Substrates Scope of Azodifluoromethylation of Alkene Using Various Alkenes^{a,b a}Reaction Conditions: A solution of diazonium salt (2 equiv) in 200 uL mixed solvent (MeCN/H₂O = 3/1) was added dropwise to the mixture of alkene (0.2 mmol), KOAc (0.5 equiv) and 6 (2 equiv) in 200 uL mixed solvent (MeCN/H₂O = 3/1) at −10 °C, then the reaction was stirred at rt for 1h. ^bIsolated yield. ^c Diastereomeric ratios were determined by ¹⁹F NMR analysis of the crude mixture.

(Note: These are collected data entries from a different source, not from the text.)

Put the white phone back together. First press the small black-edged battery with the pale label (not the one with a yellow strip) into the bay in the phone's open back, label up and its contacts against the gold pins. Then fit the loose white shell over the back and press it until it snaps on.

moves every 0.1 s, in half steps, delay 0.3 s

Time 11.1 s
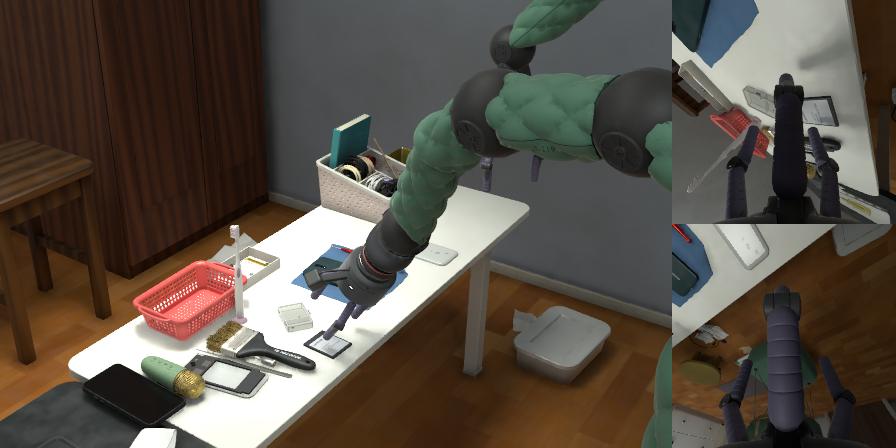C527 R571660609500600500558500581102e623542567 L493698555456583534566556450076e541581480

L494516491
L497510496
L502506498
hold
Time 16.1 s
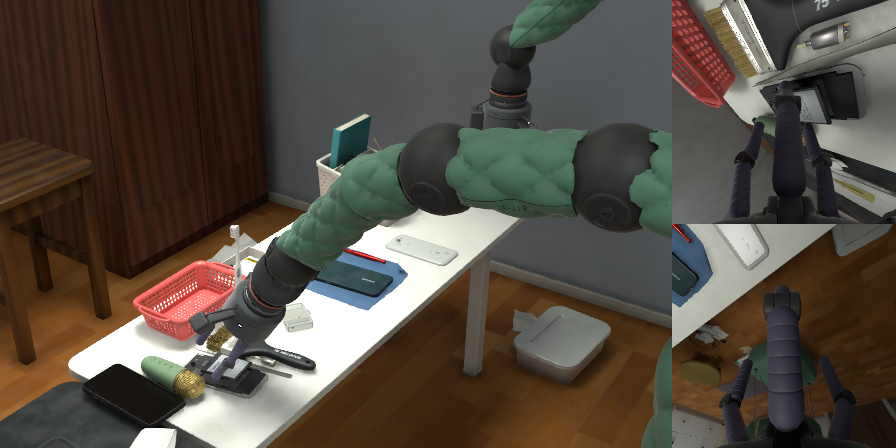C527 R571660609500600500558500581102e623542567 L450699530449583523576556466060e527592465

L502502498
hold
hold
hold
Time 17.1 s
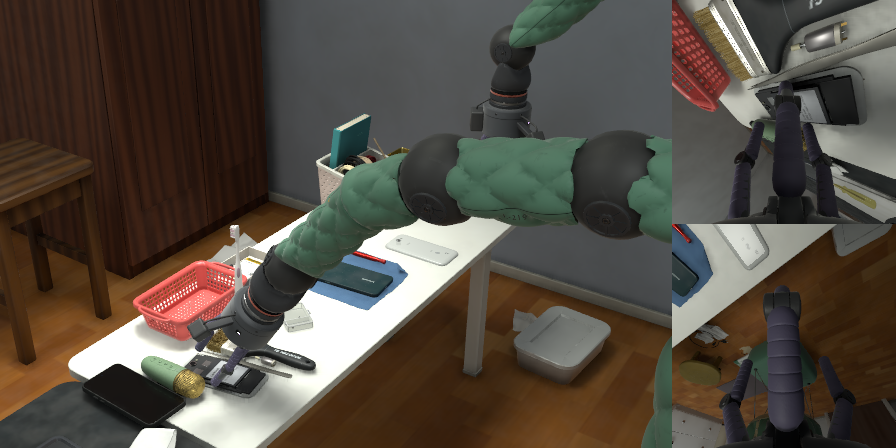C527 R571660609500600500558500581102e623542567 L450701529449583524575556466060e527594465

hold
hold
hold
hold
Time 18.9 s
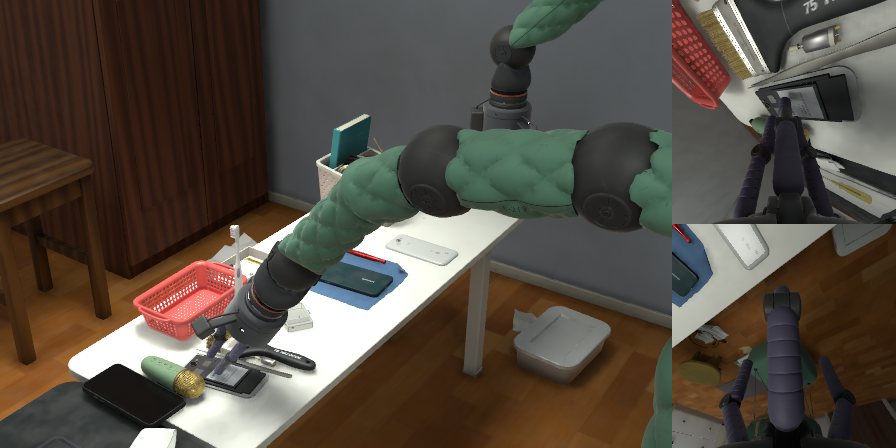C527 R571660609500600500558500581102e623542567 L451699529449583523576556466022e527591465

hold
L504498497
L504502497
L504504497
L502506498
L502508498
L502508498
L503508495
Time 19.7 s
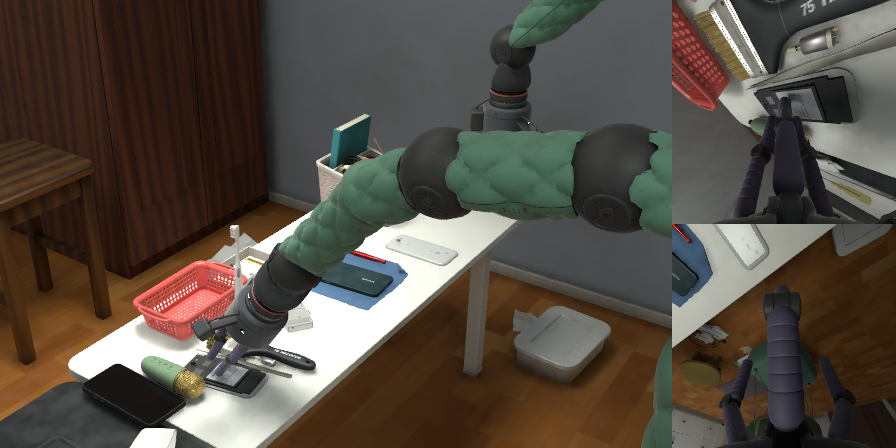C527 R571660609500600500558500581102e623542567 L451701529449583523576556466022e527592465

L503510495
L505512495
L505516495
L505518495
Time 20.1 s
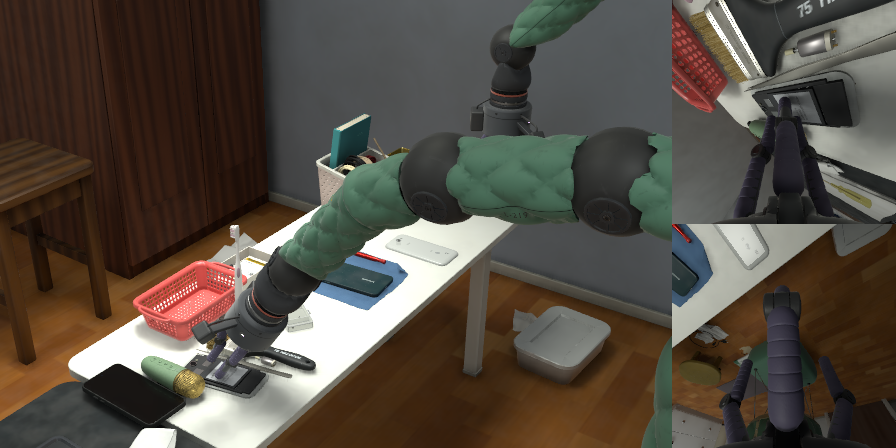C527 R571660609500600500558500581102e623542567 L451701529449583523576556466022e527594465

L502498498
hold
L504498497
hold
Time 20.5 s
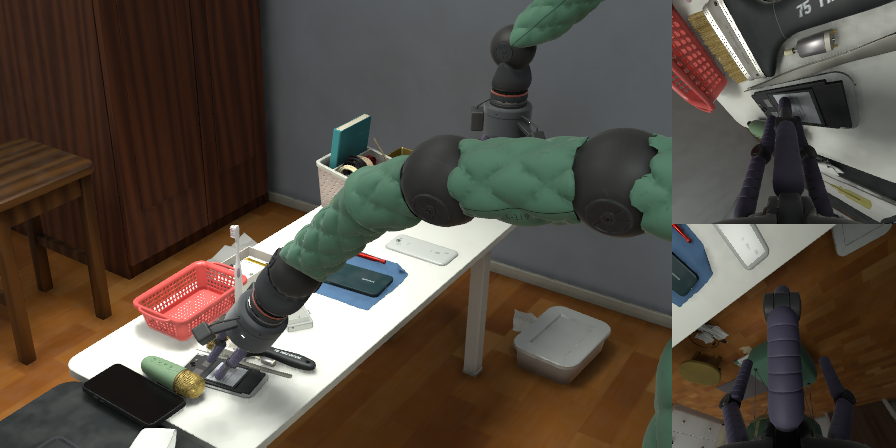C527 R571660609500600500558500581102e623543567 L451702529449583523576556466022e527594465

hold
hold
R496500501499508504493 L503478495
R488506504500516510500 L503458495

To gain more insight into the reaction mechanism, we added TEMPO, a radical scavenger, to the reaction mixture (Scheme 5). As expected, the reaction led to a trace amount of the product (<2%), and TEMPO-CF₃ was observed (8%), which indicated a radical pathway. We postulated a mechanism initiated by the homolysis of the initially formed diazoacetate A (Scheme 6).^50,52 The resulting acetyloxy radical oxidizes the Langlois’ reagent and delivers the trifluoromethyl radical and acetate. The addition of the CF₃ radical to an alkene affords the β-CF_3-substituted radical intermediate C, SET reduction of cation radical D by NaSO₂CF₃ affords product 4 and the CF₃ radical, which could initiate the radical chain propagation (pathway I).^46,52,66 Alternatively, the trapping of the intermediate C by diazoacetate A (pathway II) could provide the azofluoromethylation product 4 and the acetyloxy radical. The resulting acetyloxy radical oxidizes the Langlois’ reagent and delivers the trifluoromethyl radical and acetate. The highly regioselective formation of the terminal fluoromethylated product implied that the addition of the CF₃ radical occurred first as it delivered a more stable β-CF₃-substituted radical intermediate.

Scheme 5.

Control Experiments

Scheme 6.

Plausible Mechanism for the Azotrifluoromethylation of Alkenes

In summary, we have developed a base-induced three-component radical azo-tri(di)-fluoromethylation of alkenes under mild conditions, using easily accessible diazonium salts and commercially available, inexpensive CF₃SO₂Na/CF₂HSO₂Na. This transition metal-free protocol is operationally simple, avoids the use of external stoichiometric chemical oxidants, and exhibits a broad substrate scope for the difunctionalization of a broad range of alkenes.